Como piezas de joyería que se consideran, el lugar más oportuno para comprarlas será en una joyería especializada en alianzas y joyas para bautizo, comunión y otros acontecimientos señalados además de bodas.

Suelen venderse dentro de un cofre o cajita, que será donde se guardarán hasta el día de la boda, y donde el padrino volverá a colocarlas tras la finalización de esta parte de la liturgia.

En cuanto al precio, podrá variar considerablemente según con qué material estén fabricadas, si llevan algún baño de plata u oro, cuál es el diseño elegido y su diámetro.

La verdad es que la diferencia puede ser abismal.

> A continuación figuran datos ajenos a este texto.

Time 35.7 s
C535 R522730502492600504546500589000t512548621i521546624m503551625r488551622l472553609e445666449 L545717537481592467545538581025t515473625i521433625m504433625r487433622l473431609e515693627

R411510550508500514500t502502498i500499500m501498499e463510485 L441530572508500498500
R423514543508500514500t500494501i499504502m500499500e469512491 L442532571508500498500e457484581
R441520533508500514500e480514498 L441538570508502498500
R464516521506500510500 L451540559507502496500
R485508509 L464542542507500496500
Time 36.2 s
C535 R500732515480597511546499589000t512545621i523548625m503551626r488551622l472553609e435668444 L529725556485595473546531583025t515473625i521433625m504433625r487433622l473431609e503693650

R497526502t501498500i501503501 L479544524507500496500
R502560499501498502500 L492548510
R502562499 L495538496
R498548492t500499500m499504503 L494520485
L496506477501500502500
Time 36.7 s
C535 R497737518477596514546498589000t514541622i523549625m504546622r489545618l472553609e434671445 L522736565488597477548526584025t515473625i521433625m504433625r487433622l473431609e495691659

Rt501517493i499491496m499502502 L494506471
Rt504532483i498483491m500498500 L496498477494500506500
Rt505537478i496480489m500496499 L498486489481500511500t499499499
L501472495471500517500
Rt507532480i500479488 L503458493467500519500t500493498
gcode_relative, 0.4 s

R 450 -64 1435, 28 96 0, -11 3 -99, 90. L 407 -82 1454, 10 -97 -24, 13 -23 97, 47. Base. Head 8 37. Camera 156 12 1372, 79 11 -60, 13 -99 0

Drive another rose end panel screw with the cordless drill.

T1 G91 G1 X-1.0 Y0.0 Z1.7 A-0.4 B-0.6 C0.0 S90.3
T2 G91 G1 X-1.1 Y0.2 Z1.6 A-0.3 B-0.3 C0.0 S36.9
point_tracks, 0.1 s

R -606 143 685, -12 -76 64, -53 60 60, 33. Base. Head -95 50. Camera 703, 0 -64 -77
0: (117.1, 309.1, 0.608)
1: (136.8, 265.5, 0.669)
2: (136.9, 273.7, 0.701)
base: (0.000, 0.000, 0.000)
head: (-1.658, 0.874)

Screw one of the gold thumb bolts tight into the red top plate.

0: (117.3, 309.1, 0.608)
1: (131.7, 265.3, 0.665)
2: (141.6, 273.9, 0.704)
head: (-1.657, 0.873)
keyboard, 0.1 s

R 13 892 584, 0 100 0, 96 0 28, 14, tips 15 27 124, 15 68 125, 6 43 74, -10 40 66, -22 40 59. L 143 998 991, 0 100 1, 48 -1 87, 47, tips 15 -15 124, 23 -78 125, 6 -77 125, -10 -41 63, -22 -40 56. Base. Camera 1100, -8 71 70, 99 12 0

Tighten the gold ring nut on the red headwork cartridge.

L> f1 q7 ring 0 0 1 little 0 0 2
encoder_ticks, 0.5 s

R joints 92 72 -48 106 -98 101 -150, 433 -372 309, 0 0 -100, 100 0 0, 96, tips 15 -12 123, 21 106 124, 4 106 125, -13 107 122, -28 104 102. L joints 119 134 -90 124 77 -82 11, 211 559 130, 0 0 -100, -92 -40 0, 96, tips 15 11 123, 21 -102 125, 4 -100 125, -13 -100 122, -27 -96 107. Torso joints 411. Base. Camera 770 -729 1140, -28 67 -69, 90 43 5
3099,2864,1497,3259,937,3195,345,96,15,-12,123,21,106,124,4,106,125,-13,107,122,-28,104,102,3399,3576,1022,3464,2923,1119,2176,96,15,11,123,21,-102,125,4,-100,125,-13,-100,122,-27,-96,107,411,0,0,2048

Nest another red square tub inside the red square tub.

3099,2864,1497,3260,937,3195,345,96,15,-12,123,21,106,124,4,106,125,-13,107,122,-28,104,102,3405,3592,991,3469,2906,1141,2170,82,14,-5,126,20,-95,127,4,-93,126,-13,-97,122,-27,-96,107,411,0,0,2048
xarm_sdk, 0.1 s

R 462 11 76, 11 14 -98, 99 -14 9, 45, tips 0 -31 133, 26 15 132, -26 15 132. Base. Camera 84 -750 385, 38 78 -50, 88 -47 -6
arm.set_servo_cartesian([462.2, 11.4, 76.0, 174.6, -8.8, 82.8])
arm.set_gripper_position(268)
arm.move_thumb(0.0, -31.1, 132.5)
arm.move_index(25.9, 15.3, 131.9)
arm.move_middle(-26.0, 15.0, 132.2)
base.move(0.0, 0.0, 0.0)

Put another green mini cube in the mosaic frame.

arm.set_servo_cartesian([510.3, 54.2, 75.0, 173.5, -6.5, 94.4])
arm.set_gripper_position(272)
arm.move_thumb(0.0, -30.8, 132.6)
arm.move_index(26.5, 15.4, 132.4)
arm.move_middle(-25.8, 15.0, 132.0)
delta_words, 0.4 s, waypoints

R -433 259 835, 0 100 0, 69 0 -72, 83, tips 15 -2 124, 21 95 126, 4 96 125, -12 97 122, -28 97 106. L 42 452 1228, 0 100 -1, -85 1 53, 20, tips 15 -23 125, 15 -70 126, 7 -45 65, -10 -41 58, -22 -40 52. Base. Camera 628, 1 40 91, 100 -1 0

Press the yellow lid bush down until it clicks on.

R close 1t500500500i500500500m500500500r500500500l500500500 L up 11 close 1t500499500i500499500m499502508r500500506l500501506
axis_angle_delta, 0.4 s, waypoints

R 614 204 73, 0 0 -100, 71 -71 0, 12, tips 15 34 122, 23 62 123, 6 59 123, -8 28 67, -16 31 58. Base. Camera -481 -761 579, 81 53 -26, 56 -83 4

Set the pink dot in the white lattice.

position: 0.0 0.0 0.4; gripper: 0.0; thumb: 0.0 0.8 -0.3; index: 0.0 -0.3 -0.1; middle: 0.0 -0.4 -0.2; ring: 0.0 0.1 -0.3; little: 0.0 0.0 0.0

Por ejemplo, unas plateadas pueden estar en unos 40 euros, mientras que si son de plata de ley su valor se puede incrementar hasta los 175 o los 200 euros, y si son de oro de 18 quilates, incluso superar los 6000 euros.

Como es un desembolso tan grande, también existe un mercado online de segunda mano donde podemos encontrarlas a mucho menos precio.

Quién se encarga de comprarlas

En esta ocasión el protocolo manda que sea la madrina la que pague las arras, pudiendo pedir la opinión de los novios sobre cómo las desean o que incluso sean ellos los que le indiquen cuáles son concretamente las que quieren.